Asthma attacks can be terror-inducing for children and parents, and often require intensive respiratory treatment and ongoing medication. But simple, practical interventions can also make a big difference.
HF1793, sponsored by Rep. Kelly Morrison (DFL-Deephaven), would make these interventions more accessible for children on Medical Assistance by providing coverage for environmental assessments of the children’s homes and allergen-reducing products – like vacuum cleaners, dehumidifiers, pest-control supplies, or bed and pillow encasements – to eliminate triggers and mitigate symptoms.
The House Health Finance and Policy Committee laid it over Friday for possible inclusion in an omnibus bill. There is no Senate companion.
The interventions cost an average of $468, but save an average of $2,428 per child, Morrison said.
“It’s time to pass this common-sense bill,” she said. “Everyone wins: children with asthma, their families, health care providers, and insurers and taxpayers.”
To receive these covered services, children would need to be under age 21; have received a referral from a health care provider; and have received asthma care from a hospital emergency department, or been hospitalized for asthma treatment, at least once in the previous year.
In Ramsey County – where these services are already provided through the county’s “Healthy Homes” program – low-income children are the most likely to be hospitalized for asthma, county commissioner Nicole Frethem said.

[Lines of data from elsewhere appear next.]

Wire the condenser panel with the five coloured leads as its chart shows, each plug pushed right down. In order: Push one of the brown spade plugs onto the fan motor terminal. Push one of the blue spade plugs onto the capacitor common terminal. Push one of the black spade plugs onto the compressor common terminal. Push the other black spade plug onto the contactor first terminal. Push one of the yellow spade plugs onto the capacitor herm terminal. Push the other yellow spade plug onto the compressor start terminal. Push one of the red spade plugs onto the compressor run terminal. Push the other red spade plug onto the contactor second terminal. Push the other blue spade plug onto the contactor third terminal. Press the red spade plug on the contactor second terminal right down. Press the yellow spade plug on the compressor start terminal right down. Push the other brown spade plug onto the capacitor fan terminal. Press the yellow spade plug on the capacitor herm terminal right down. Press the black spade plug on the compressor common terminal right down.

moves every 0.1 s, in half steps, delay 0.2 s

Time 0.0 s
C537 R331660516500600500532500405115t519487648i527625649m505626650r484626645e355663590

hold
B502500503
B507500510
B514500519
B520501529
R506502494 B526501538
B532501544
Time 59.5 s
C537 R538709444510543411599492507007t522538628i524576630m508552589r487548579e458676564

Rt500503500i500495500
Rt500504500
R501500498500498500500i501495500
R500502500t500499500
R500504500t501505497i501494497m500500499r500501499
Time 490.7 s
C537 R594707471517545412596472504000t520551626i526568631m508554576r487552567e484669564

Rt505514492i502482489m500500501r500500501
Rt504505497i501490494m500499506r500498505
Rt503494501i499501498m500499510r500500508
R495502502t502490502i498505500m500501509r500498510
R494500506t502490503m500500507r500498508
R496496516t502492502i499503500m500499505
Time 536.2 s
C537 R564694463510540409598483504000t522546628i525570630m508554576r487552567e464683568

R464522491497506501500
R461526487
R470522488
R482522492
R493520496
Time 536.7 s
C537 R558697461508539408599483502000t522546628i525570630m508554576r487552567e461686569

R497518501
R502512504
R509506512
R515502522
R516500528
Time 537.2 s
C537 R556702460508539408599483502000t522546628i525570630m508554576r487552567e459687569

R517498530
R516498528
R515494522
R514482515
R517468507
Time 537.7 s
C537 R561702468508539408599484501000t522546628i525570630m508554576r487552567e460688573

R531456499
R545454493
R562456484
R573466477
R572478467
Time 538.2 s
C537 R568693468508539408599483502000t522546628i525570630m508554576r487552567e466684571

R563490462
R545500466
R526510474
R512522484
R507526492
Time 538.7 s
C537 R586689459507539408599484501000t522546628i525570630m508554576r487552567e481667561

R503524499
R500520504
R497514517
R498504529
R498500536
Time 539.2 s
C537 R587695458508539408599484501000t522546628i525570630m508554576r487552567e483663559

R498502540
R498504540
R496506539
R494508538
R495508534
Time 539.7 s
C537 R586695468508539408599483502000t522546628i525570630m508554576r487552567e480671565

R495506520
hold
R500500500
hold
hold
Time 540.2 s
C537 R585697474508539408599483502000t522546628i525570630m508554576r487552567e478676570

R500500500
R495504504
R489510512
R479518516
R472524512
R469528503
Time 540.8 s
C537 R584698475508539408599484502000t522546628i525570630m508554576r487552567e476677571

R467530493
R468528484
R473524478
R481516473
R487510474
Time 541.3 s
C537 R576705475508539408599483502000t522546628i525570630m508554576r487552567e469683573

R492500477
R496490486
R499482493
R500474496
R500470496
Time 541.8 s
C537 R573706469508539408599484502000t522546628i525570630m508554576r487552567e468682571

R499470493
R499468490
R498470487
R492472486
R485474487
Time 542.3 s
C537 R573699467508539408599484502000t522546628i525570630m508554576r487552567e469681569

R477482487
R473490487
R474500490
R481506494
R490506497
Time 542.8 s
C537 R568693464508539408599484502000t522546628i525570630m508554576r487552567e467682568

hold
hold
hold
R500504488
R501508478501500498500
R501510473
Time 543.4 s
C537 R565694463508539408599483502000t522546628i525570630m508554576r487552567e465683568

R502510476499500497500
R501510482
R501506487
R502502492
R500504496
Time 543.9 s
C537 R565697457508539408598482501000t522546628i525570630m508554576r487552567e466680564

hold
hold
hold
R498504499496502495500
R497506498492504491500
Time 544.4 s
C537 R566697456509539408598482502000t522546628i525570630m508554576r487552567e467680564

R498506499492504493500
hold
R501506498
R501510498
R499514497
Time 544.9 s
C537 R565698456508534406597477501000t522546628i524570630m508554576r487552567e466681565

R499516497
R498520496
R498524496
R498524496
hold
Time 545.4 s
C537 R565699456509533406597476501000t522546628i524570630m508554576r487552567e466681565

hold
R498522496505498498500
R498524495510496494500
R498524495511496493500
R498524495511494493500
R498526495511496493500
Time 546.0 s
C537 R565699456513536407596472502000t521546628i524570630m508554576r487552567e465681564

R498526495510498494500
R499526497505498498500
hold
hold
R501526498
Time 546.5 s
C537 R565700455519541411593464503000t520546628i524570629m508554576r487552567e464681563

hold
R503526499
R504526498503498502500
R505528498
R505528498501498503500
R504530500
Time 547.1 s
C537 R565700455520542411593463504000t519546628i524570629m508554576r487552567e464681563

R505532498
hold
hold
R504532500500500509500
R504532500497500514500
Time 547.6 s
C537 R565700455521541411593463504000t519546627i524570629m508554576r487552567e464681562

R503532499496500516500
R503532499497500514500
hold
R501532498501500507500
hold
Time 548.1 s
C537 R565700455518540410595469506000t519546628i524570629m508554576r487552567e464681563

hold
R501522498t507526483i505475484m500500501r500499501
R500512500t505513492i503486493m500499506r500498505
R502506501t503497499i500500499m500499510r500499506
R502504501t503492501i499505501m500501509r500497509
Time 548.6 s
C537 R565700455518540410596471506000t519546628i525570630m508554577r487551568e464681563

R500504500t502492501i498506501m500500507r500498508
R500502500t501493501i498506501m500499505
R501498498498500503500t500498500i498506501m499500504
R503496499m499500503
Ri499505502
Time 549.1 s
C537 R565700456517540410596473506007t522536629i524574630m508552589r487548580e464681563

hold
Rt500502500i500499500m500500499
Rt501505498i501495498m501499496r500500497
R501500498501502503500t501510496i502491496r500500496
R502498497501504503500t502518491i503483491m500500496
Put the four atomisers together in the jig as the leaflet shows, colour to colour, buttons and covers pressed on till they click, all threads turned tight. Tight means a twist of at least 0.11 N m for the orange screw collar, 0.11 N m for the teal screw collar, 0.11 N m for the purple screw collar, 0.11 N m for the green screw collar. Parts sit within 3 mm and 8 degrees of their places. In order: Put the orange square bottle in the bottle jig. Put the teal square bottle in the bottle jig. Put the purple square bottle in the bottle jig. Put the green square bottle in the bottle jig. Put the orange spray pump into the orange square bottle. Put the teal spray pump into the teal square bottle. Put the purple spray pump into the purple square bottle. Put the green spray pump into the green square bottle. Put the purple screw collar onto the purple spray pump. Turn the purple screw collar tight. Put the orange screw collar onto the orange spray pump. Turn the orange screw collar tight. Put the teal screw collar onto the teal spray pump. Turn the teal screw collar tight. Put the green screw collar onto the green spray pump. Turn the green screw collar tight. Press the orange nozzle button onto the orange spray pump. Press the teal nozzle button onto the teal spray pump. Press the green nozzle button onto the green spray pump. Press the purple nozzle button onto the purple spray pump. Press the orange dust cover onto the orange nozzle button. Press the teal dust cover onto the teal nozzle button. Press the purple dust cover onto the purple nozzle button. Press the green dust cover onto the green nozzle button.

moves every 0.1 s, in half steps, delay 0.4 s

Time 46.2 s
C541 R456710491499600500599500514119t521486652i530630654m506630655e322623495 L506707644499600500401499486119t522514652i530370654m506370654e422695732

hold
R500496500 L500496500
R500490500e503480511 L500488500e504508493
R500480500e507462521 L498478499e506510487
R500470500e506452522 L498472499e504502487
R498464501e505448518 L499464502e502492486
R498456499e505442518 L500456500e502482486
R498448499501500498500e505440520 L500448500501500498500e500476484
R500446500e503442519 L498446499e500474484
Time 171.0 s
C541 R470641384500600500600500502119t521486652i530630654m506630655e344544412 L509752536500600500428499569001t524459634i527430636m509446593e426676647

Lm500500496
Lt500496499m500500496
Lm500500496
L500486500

“A typical child referred to our program has multiple emergency room visits every year. Four to six visits is not uncommon. And estimated costs for each ER treatment are between $2,500 and $3,000,” Frethem said. “This does not include the additional costs the family bears.”
But after intervention – usually costing between $600 and $700 in Ramsey County – families do “much better” managing their children’s asthma, rarely returning to the emergency room.
“There is that much improvement from one or two home visits and simply providing these … products,” Frethem said. “This work makes a real difference in the short- and long-term health and well-being of the kids we work with.”